Certaines particularités de l’orthographe française auraient-elles la même aura ? Depuis deux jours en effet, les media ne parlent que de ça. De quoi ? En fait d’une vieille histoire, comme on va en juger. En 1990 le Conseil supérieur de la langue française faisait des propositions de « rectifications » de l’orthographe, qui recueilleront un avis favorable du Conseil international de la langue française et seront approuvé à l’unanimité par l’Académie française, qui cependant conservait les deux orthographes. Il s’agissait essentiellement de mettre fin à quelques incohérences (chariot avec un seul r, charrette avec 2), de supprimer l’accent circonflexe lorsqu’il ne jouait pas un rôle distinctif (comme dans mur et mûr), de supprimer le trait d’union dans les mots composés et de simplifier quelques mots (comme nénufar au lieu de nénuphar). Tout cela constituait des « recommandations », ou des « tolérances ». Et c’était il y a un quart de siècle. En juin 2008 le Bulletin officiel de l’Education Nationale annonçait que cette orthographe révisée était désormais la référence, mais personne n’y fit attention et seule quelques revues l’utilisaient, sans que personne n’y fit d’ailleurs attention. La réforme était de façon générale appliquée en Belgique et en Suisse, mais ignorée en France.

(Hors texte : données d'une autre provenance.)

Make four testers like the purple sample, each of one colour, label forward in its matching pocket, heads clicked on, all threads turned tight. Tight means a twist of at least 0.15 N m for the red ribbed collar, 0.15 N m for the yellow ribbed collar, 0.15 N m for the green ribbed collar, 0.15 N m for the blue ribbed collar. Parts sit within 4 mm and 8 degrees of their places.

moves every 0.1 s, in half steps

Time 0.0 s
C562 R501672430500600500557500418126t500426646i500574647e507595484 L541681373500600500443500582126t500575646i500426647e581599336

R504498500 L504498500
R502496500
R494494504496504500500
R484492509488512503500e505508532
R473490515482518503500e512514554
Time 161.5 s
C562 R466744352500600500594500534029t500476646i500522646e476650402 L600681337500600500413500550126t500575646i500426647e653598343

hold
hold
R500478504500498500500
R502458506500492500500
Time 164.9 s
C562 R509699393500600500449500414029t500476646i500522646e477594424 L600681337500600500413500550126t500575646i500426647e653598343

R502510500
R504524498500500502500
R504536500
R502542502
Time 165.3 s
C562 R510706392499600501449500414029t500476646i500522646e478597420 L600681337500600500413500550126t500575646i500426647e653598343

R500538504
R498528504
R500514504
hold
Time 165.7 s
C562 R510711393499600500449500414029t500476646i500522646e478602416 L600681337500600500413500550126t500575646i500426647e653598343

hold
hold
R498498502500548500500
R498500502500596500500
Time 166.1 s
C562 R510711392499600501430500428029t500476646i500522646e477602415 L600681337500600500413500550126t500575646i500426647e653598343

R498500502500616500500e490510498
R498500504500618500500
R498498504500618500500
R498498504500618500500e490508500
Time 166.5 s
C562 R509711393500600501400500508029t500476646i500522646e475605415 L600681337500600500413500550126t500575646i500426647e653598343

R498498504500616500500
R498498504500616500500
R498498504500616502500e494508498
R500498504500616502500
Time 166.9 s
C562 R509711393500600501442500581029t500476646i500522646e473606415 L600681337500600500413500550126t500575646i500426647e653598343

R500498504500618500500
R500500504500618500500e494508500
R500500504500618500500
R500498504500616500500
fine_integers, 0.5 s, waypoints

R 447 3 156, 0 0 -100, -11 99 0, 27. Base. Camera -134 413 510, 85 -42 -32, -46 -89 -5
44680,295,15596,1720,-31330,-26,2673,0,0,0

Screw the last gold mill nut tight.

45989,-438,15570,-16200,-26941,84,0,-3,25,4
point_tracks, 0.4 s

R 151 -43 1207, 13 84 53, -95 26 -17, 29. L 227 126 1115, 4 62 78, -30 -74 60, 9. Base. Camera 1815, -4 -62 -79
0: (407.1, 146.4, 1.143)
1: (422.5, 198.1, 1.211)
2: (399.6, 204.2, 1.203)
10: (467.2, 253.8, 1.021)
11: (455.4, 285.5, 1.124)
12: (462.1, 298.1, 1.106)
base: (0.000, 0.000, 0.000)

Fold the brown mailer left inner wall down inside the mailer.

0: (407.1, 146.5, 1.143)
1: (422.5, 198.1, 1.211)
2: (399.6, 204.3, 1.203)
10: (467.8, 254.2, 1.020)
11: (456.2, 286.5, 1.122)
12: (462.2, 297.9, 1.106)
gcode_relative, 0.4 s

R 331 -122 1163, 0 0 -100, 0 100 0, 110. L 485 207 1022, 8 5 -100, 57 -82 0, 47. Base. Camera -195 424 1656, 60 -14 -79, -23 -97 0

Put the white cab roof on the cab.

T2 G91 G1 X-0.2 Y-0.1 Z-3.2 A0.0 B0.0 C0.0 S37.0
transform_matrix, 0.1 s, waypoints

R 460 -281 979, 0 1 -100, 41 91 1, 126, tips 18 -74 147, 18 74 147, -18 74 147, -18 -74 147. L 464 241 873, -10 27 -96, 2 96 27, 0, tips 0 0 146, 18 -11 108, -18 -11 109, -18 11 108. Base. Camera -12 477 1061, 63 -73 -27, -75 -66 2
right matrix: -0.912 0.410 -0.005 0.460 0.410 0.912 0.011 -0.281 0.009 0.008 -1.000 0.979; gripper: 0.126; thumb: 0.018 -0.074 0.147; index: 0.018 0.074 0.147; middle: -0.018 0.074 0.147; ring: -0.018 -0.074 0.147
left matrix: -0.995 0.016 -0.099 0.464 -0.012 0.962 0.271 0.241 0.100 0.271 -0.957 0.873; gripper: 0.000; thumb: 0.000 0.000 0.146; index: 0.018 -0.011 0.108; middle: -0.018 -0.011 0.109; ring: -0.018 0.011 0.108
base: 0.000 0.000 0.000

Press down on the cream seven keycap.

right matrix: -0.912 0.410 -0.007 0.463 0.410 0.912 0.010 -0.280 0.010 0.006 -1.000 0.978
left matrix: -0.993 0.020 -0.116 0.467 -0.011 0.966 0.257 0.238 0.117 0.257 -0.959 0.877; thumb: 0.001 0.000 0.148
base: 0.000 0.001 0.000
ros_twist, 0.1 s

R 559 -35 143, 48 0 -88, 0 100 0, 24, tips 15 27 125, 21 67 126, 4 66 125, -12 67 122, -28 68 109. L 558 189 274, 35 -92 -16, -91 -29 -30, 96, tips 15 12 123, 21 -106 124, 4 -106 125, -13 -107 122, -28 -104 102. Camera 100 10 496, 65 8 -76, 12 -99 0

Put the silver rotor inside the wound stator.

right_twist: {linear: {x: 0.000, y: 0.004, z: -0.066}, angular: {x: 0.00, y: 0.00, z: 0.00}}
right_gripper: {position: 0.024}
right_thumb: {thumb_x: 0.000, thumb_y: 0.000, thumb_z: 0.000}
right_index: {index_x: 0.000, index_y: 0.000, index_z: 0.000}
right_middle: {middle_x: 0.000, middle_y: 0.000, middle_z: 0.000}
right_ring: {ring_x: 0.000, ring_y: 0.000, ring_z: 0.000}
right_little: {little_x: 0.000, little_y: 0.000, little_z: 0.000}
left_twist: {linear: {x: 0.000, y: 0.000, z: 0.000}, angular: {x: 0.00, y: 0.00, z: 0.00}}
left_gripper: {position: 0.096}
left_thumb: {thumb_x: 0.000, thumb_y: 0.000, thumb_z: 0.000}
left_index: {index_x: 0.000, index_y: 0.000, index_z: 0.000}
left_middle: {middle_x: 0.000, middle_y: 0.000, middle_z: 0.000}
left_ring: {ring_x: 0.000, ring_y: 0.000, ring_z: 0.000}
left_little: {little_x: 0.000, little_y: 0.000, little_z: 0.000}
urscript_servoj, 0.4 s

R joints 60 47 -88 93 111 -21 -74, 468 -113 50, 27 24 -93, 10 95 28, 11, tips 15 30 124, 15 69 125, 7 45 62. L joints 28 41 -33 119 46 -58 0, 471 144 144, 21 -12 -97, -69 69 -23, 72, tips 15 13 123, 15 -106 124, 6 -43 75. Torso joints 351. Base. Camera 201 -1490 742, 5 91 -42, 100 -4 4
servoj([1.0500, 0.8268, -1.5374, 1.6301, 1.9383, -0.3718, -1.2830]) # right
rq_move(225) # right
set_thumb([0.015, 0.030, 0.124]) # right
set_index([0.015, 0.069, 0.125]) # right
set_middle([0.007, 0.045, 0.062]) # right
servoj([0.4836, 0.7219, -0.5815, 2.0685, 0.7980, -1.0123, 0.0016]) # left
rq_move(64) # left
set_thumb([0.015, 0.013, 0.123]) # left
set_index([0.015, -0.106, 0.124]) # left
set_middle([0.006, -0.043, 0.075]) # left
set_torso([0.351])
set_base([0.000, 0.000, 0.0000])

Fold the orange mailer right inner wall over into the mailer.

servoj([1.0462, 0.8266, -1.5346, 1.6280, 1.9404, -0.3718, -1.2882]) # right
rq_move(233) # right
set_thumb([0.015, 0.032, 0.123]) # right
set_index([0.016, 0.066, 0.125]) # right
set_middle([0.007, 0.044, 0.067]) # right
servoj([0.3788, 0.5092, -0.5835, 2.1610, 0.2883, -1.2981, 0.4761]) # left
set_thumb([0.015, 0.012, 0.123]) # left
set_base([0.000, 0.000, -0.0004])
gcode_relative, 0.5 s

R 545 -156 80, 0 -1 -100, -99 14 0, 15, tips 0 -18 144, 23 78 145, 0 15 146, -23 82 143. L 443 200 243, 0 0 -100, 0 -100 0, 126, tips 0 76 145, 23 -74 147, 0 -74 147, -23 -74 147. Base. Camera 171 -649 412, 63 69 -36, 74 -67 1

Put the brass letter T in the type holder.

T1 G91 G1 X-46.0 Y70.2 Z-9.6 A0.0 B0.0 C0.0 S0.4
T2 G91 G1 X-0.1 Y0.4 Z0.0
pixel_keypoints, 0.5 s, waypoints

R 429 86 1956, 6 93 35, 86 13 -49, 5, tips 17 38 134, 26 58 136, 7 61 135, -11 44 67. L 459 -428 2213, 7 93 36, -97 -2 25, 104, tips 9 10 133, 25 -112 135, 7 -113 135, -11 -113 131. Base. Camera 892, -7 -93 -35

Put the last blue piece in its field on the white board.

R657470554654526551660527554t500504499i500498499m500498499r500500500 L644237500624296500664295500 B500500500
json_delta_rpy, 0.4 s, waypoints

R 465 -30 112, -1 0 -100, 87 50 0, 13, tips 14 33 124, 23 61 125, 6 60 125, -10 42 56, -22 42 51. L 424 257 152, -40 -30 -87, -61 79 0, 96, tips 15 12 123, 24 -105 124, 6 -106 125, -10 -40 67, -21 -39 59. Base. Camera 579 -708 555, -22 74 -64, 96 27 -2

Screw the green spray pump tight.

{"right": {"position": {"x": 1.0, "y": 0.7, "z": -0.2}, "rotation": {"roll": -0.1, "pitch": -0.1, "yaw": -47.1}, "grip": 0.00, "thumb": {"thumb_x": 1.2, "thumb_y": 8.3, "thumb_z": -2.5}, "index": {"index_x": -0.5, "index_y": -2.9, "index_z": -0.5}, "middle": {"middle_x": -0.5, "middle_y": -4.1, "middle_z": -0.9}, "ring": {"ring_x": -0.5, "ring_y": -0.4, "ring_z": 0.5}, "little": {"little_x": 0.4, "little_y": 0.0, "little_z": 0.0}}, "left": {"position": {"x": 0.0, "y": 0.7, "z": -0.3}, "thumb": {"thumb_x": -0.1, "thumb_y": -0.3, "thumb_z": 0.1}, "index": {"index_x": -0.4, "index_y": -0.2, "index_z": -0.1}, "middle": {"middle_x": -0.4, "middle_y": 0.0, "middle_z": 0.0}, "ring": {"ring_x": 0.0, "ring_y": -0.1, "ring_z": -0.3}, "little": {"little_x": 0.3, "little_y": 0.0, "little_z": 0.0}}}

Or voici qu’on annonce, pour la rentrée prochaine, que les manuels scolaires devront l’appliquer. Aussitôt, levée de boucliers des nostalgiques qui, allez savoir pourquoi, se focalisent sur l’accent circonflexe comme d’autres sur la messe en latin. Touche pas à mon accent semble soudain être le slogan d’une partie (une petite partie) de la population. Le Figaro d’aujourd’hui consacre trois grandes pages à l’évènement, et on y apprend par exemple que l’Académie ne « veut pas être prise en otage ». En fait il y a là une légère embrouille. Car ce n’est pas l’Académie qui avait décidé de cette réforme, elle avait simplement approuvé, je l’ai dit, une réforme élaborée  par le Conseil supérieur de la langue français. Et certains de ceux qui avaient voté cette approbation en 1990 se  rebiffent aujourd’hui. Jean d’Ormesson, par exemple. Il explique aujourd’hui qu’à l’époque il était « plutôt favorable à cette tendance réformatrice. Parce qu’il y a vingt-cinq ans les gens n’étaient pas malheureux comme aujourd’hui, et le pays dans cet état ». Et il termine en affirmant que « on réformera l’orthographe quand la prospérité sera revenue ».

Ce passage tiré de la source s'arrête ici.